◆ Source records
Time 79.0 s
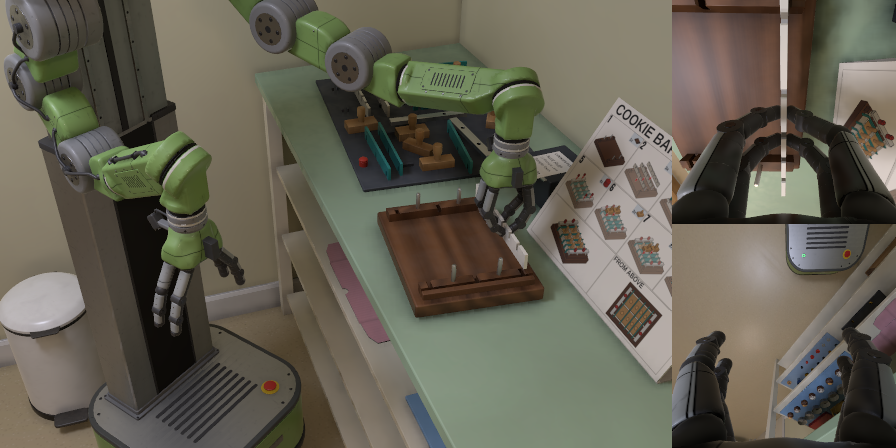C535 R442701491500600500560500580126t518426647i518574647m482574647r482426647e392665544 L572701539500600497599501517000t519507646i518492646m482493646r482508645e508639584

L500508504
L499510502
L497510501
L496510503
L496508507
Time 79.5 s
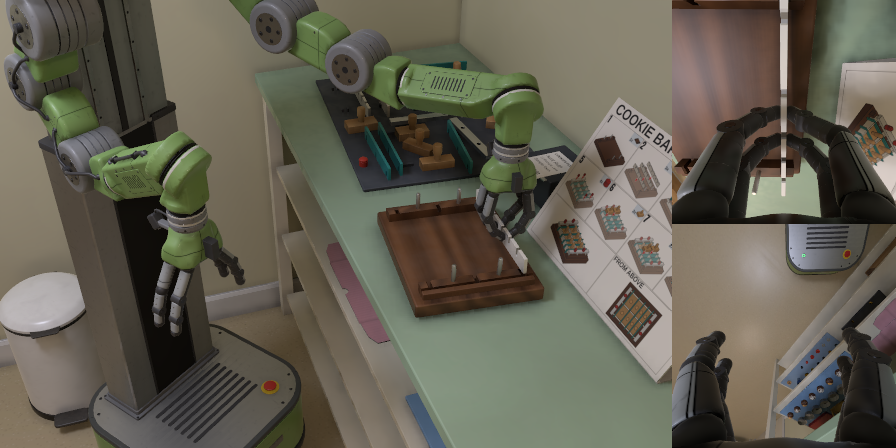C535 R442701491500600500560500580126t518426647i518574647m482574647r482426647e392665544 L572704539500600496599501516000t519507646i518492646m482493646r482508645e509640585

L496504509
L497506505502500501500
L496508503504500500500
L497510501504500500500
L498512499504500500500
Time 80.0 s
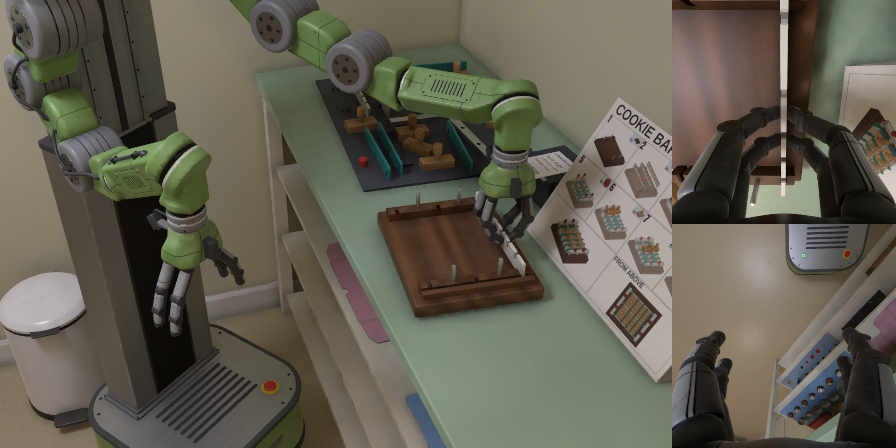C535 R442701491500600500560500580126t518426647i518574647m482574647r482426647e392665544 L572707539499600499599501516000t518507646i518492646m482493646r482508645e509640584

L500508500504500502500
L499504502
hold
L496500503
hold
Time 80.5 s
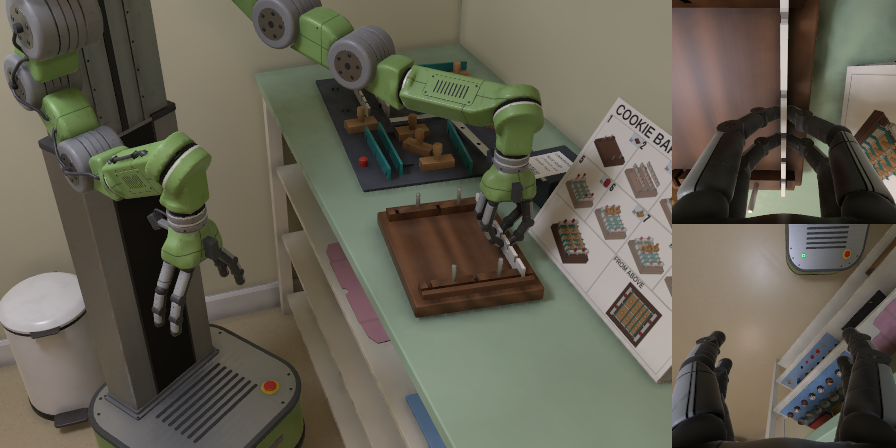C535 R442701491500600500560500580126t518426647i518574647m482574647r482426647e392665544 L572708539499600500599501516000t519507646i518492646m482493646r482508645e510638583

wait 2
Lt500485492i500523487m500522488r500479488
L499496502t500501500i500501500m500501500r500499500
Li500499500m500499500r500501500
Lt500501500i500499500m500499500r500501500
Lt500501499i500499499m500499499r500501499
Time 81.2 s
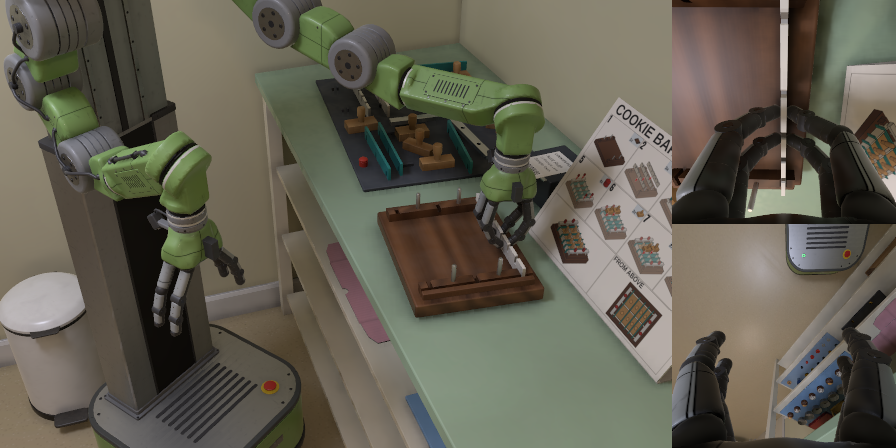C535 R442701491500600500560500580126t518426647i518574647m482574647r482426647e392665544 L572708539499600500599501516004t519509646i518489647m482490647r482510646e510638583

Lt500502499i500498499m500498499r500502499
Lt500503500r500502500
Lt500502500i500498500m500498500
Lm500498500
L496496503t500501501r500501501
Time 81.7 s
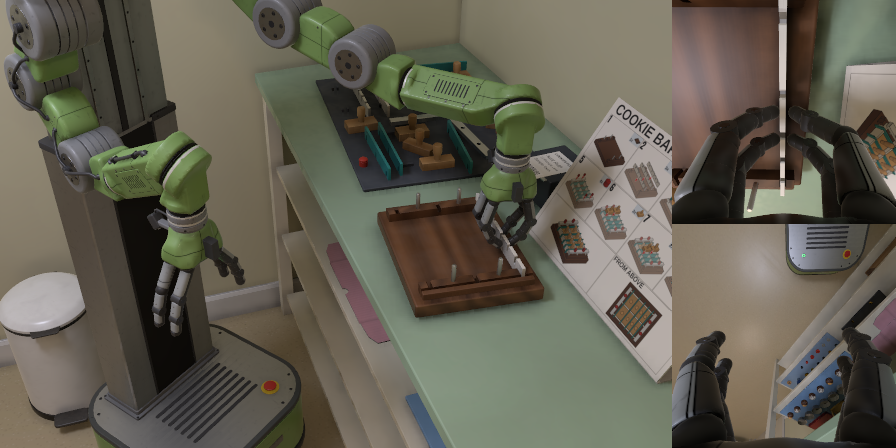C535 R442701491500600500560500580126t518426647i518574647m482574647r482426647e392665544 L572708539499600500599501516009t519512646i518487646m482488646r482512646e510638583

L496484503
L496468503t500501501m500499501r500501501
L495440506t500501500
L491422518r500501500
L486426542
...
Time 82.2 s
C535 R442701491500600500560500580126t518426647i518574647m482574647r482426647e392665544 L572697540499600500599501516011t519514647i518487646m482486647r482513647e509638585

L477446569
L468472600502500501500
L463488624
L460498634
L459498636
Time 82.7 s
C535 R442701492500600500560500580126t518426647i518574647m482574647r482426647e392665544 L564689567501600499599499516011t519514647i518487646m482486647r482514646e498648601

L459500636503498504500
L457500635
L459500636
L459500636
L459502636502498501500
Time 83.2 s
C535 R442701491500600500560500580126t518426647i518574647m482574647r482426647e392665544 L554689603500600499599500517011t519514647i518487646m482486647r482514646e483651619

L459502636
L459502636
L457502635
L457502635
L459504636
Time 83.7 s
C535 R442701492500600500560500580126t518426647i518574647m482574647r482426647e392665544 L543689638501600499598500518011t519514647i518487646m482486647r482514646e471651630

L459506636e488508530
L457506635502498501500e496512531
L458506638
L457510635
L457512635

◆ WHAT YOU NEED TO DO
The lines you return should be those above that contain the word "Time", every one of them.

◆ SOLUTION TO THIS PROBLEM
Time 79.0 s
Time 79.5 s
Time 80.0 s
Time 80.5 s
Time 81.2 s
Time 81.7 s
Time 82.2 s
Time 82.7 s
Time 83.2 s
Time 83.7 s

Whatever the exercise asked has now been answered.